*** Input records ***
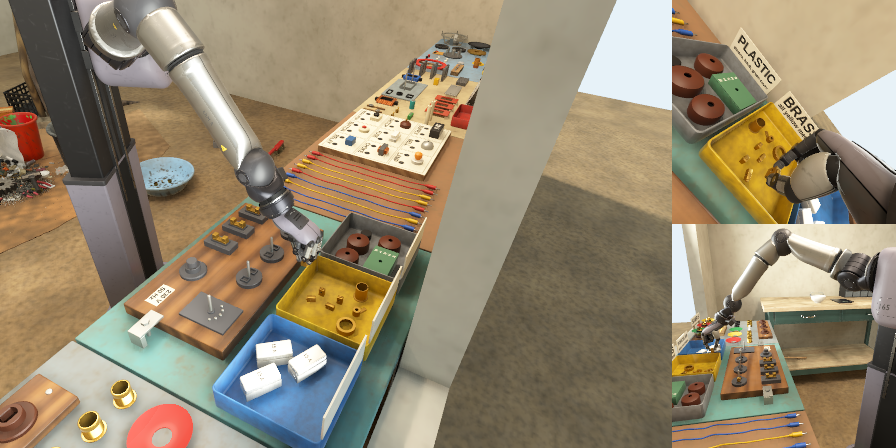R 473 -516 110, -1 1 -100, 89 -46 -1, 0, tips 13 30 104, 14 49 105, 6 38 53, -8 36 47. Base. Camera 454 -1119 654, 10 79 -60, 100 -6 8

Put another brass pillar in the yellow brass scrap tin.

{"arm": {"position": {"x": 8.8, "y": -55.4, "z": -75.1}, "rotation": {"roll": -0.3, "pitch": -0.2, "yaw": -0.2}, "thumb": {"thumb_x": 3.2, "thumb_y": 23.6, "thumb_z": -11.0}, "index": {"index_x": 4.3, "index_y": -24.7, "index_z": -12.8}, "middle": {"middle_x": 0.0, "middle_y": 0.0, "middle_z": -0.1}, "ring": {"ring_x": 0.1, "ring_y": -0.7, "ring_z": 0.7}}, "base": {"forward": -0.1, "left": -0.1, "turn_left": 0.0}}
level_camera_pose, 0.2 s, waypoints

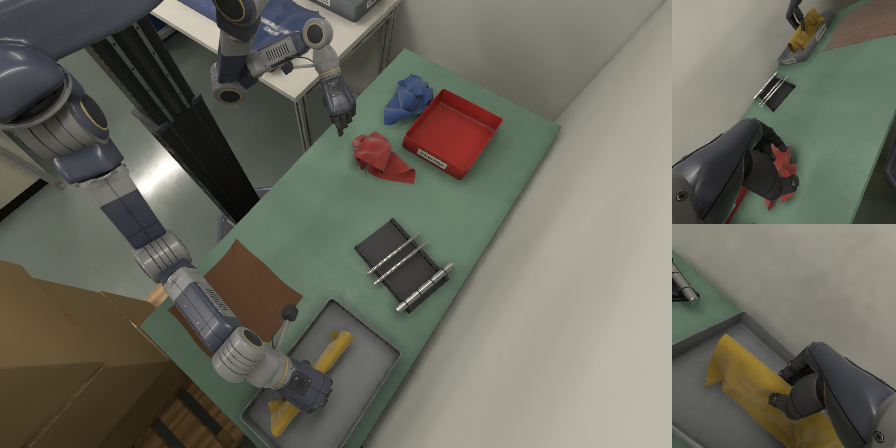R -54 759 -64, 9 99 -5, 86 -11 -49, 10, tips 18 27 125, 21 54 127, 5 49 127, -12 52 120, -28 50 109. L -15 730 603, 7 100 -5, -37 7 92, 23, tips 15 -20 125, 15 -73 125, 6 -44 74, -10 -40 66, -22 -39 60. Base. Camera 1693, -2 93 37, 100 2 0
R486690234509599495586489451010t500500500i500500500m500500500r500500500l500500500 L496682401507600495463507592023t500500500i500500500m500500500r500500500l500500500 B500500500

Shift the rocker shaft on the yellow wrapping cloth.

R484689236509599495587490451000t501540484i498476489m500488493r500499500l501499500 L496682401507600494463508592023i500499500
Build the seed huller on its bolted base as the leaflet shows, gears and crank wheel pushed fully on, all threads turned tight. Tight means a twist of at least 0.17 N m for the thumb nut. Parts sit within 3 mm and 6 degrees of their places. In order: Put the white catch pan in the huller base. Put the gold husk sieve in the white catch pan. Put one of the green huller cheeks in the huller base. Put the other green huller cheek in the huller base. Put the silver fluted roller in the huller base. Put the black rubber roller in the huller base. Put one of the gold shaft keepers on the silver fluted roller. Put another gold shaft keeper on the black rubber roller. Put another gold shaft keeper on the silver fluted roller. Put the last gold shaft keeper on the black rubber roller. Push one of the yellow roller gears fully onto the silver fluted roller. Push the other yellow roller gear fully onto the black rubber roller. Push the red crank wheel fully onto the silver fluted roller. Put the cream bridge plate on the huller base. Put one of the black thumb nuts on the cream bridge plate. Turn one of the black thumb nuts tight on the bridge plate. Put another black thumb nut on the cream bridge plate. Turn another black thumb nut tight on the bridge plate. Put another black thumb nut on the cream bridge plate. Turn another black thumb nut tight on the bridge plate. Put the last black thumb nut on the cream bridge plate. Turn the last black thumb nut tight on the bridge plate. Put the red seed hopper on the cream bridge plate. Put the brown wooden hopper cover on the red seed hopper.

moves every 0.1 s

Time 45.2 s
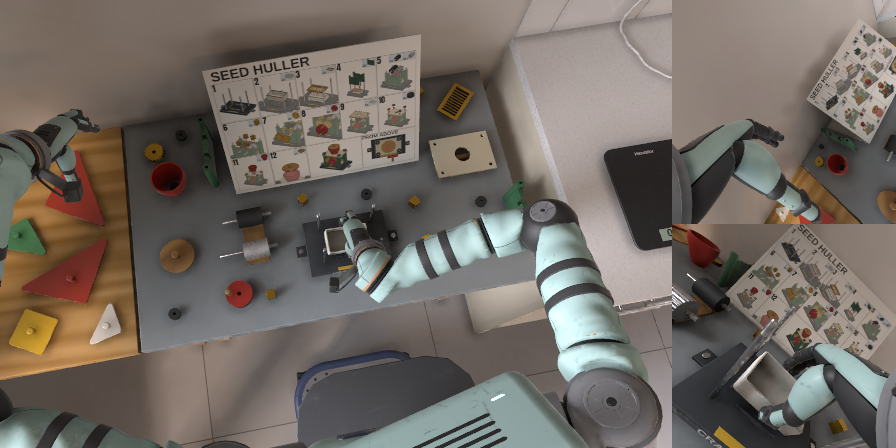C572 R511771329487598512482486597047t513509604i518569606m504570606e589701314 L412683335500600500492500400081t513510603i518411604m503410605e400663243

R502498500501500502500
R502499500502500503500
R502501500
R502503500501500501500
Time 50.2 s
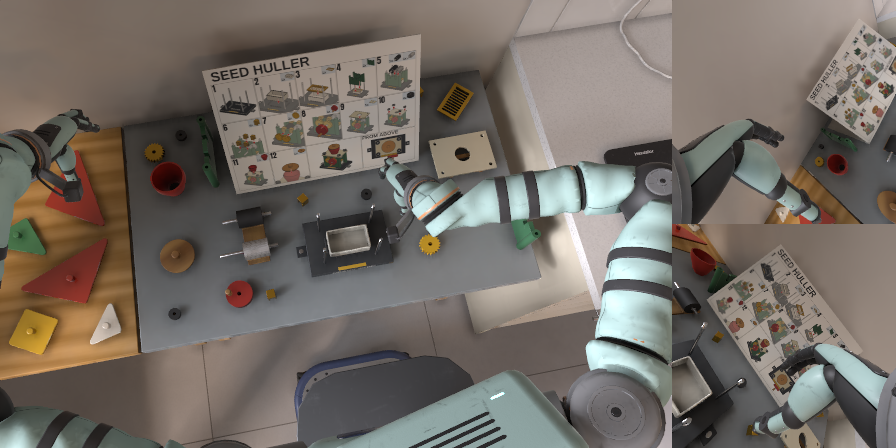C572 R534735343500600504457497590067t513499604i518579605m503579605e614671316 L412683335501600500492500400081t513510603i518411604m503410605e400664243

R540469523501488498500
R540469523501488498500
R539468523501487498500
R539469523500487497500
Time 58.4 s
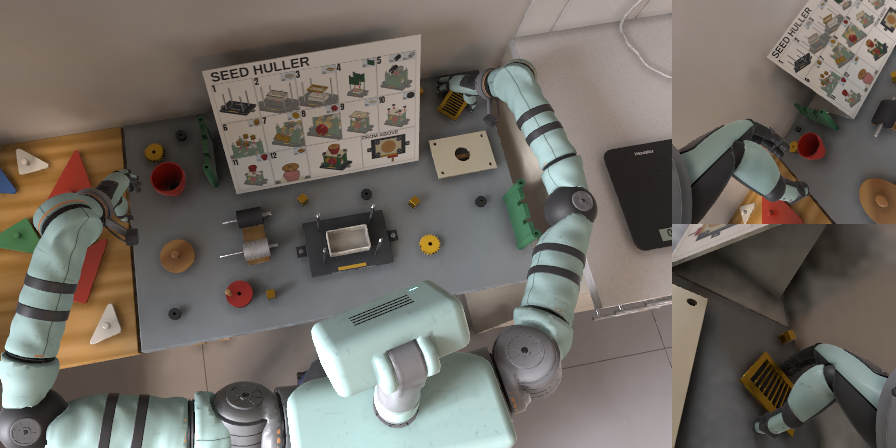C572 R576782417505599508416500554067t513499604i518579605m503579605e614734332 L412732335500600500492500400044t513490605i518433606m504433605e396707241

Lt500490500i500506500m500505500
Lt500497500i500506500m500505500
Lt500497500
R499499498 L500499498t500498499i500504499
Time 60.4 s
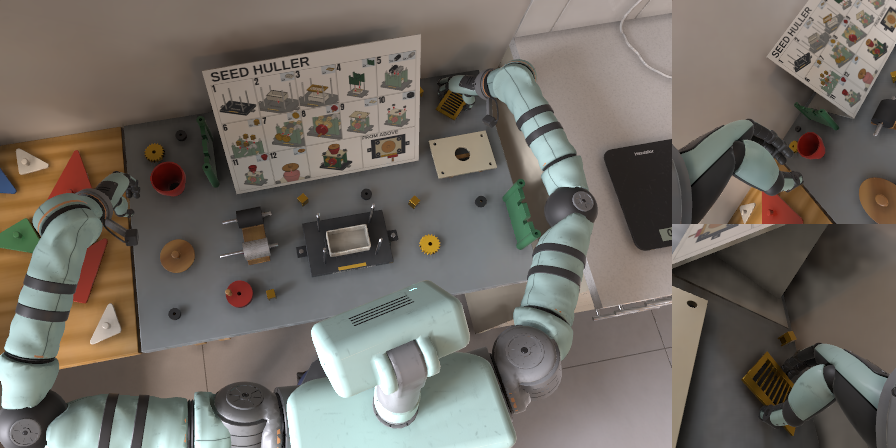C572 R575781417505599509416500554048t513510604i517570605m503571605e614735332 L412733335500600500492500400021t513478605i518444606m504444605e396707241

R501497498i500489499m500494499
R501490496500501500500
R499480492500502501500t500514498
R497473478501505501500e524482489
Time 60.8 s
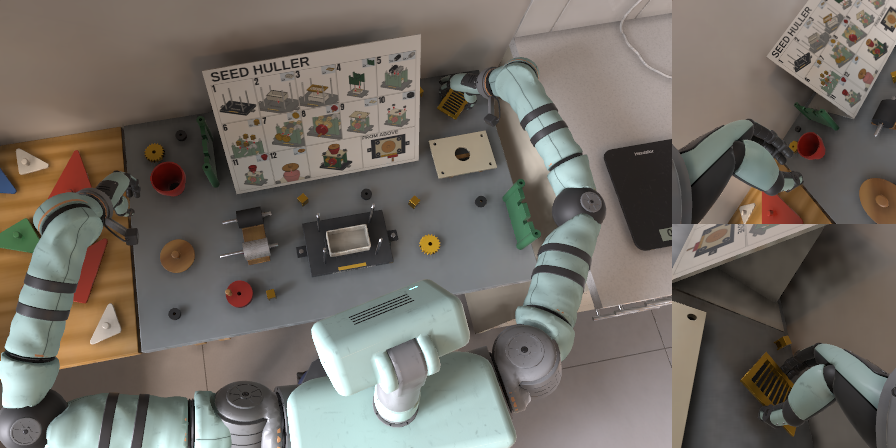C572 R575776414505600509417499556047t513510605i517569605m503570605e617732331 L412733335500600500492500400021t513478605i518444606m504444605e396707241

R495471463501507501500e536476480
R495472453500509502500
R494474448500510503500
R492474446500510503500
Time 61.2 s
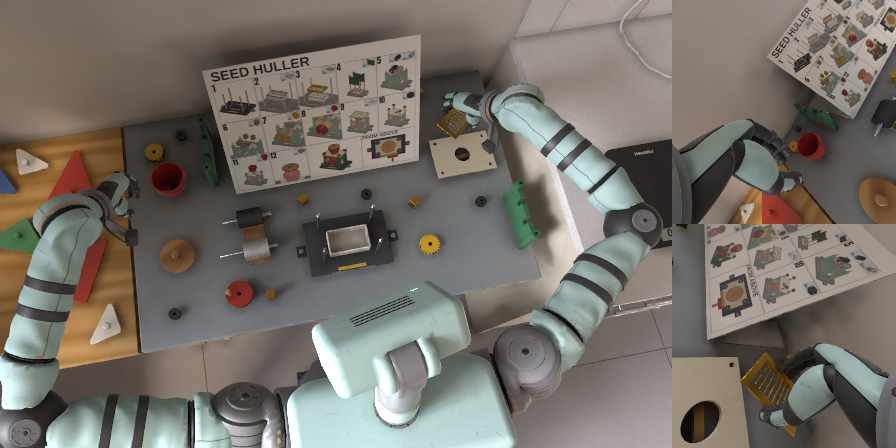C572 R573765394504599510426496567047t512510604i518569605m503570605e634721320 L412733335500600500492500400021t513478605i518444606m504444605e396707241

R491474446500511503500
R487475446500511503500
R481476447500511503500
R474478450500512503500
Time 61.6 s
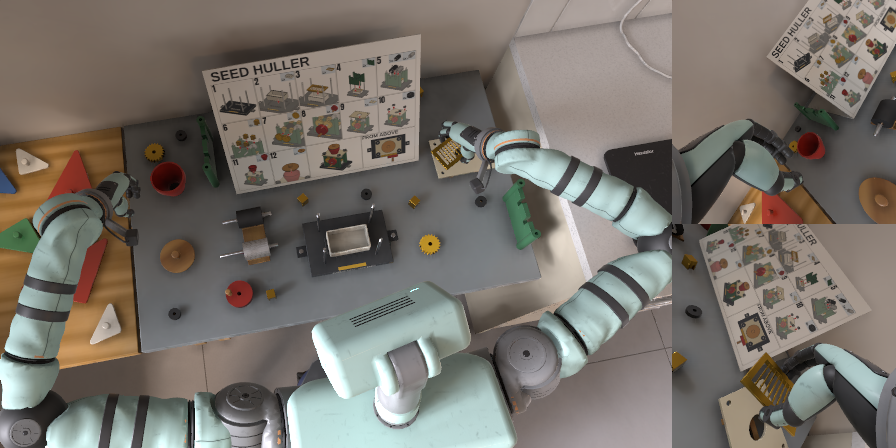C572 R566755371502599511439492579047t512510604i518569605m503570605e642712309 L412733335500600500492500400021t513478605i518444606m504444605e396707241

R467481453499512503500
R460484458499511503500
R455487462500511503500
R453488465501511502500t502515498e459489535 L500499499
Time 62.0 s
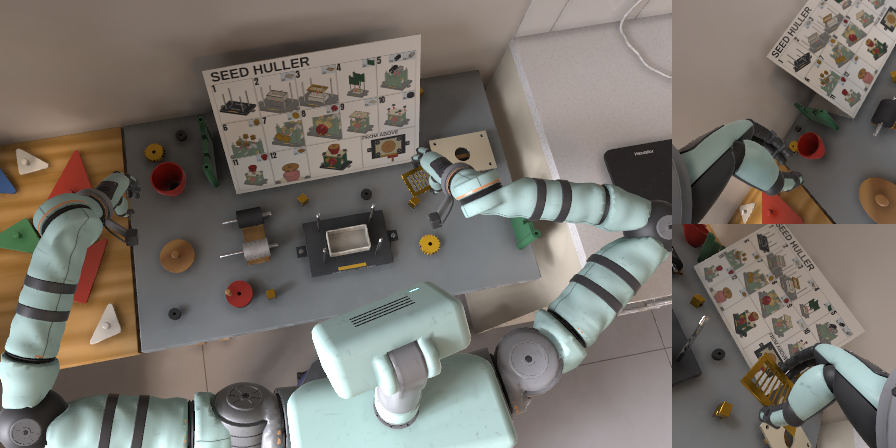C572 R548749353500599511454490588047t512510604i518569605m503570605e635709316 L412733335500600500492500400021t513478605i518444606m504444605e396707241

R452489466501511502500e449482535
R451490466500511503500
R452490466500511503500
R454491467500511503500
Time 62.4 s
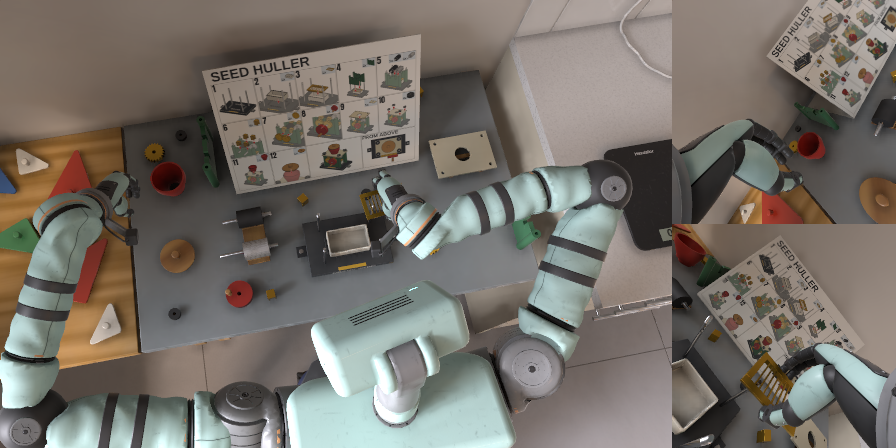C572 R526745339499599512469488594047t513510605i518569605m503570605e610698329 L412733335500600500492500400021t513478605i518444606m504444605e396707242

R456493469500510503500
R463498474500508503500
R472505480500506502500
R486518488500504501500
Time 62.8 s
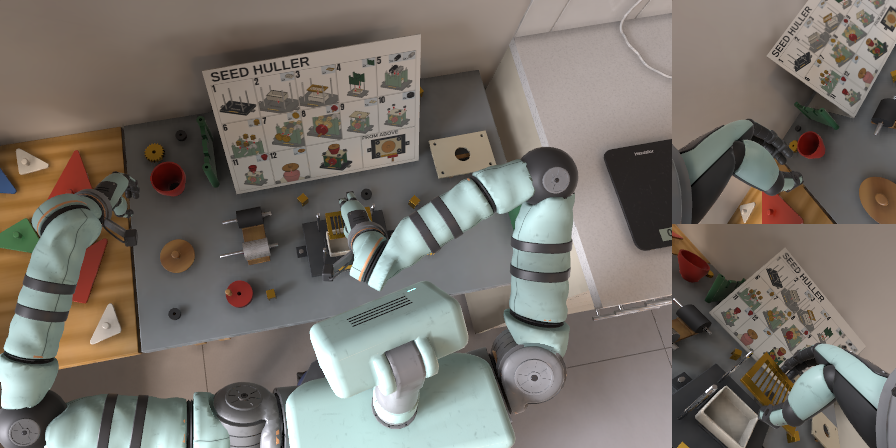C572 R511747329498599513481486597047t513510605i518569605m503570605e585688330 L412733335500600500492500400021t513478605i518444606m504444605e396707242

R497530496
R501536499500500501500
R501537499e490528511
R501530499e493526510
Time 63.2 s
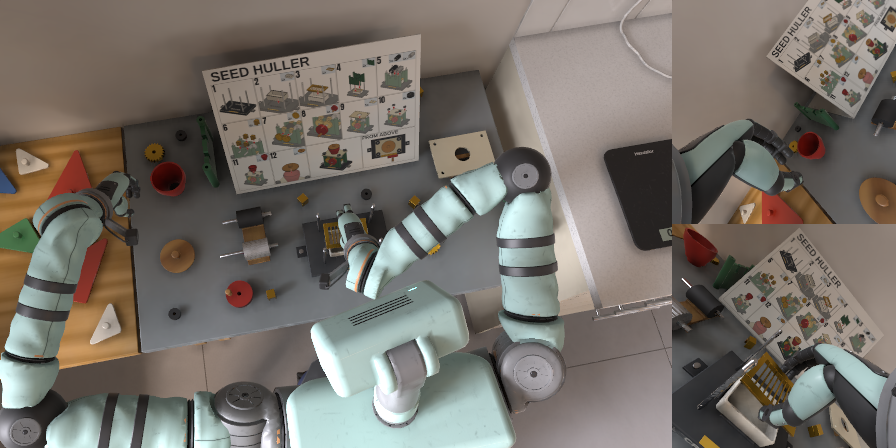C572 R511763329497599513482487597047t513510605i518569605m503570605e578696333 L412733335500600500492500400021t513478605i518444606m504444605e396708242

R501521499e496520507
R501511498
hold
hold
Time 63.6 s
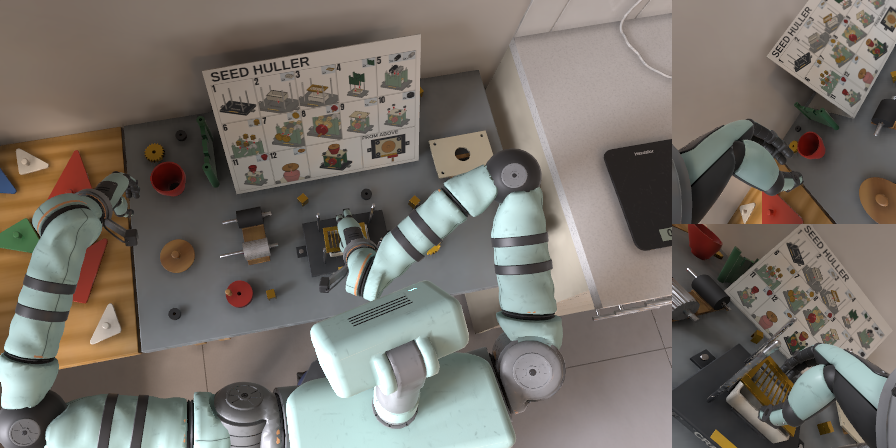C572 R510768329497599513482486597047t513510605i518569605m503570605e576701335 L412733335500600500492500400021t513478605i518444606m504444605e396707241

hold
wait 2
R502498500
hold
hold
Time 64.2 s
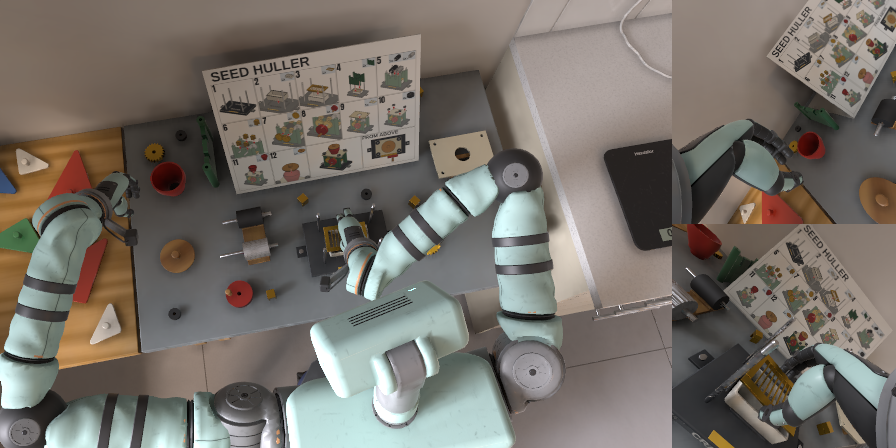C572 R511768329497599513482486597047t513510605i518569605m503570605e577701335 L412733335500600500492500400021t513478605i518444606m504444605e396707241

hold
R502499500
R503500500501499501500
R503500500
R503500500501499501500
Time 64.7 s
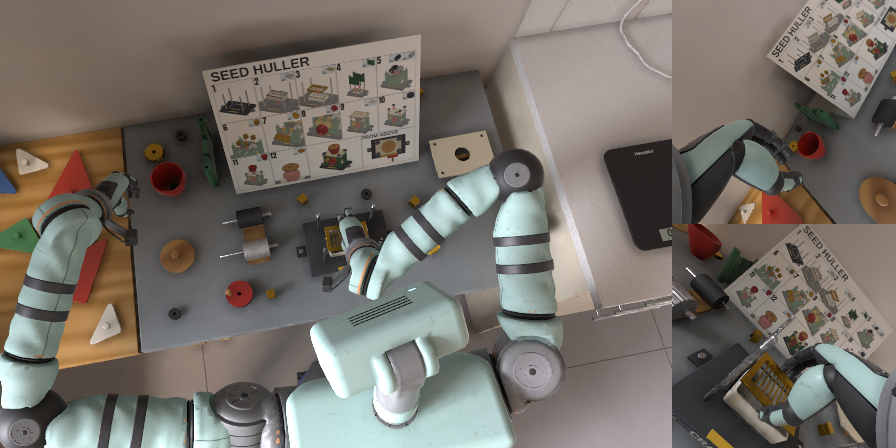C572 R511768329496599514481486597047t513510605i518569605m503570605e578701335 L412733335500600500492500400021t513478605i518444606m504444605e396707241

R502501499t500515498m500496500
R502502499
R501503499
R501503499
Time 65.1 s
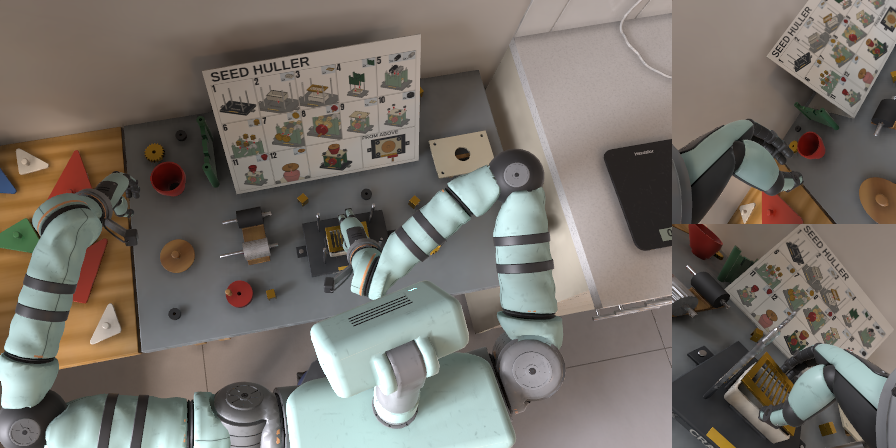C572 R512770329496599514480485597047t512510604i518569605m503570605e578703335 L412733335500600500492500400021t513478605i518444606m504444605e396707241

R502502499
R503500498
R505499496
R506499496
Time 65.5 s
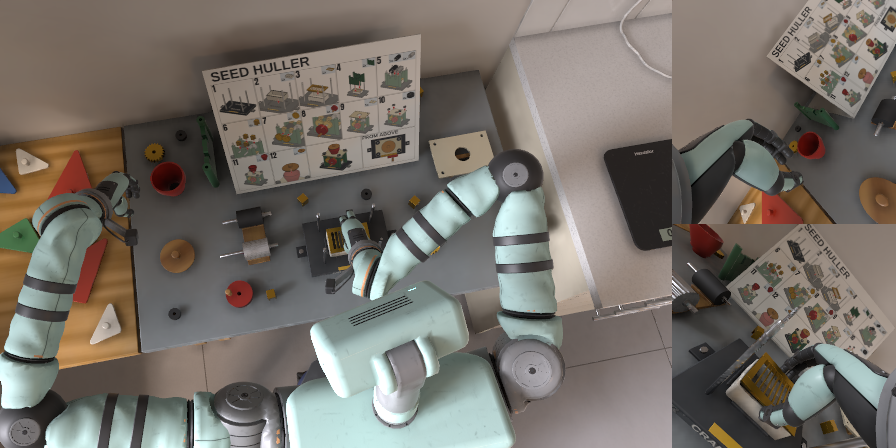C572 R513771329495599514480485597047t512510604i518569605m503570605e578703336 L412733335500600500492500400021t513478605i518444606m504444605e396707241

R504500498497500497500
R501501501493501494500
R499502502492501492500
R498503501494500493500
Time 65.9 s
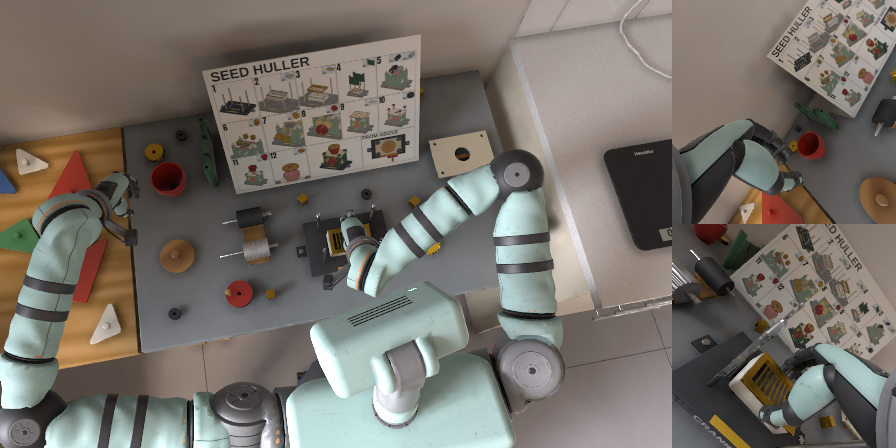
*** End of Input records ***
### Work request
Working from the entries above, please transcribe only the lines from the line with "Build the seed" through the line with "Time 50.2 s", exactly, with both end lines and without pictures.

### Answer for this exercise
Build the seed huller on its bolted base as the leaflet shows, gears and crank wheel pushed fully on, all threads turned tight. Tight means a twist of at least 0.17 N m for the thumb nut. Parts sit within 3 mm and 6 degrees of their places. In order: Put the white catch pan in the huller base. Put the gold husk sieve in the white catch pan. Put one of the green huller cheeks in the huller base. Put the other green huller cheek in the huller base. Put the silver fluted roller in the huller base. Put the black rubber roller in the huller base. Put one of the gold shaft keepers on the silver fluted roller. Put another gold shaft keeper on the black rubber roller. Put another gold shaft keeper on the silver fluted roller. Put the last gold shaft keeper on the black rubber roller. Push one of the yellow roller gears fully onto the silver fluted roller. Push the other yellow roller gear fully onto the black rubber roller. Push the red crank wheel fully onto the silver fluted roller. Put the cream bridge plate on the huller base. Put one of the black thumb nuts on the cream bridge plate. Turn one of the black thumb nuts tight on the bridge plate. Put another black thumb nut on the cream bridge plate. Turn another black thumb nut tight on the bridge plate. Put another black thumb nut on the cream bridge plate. Turn another black thumb nut tight on the bridge plate. Put the last black thumb nut on the cream bridge plate. Turn the last black thumb nut tight on the bridge plate. Put the red seed hopper on the cream bridge plate. Put the brown wooden hopper cover on the red seed hopper.

moves every 0.1 s

Time 45.2 s
C572 R511771329487598512482486597047t513509604i518569606m504570606e589701314 L412683335500600500492500400081t513510603i518411604m503410605e400663243

R502498500501500502500
R502499500502500503500
R502501500
R502503500501500501500
Time 50.2 s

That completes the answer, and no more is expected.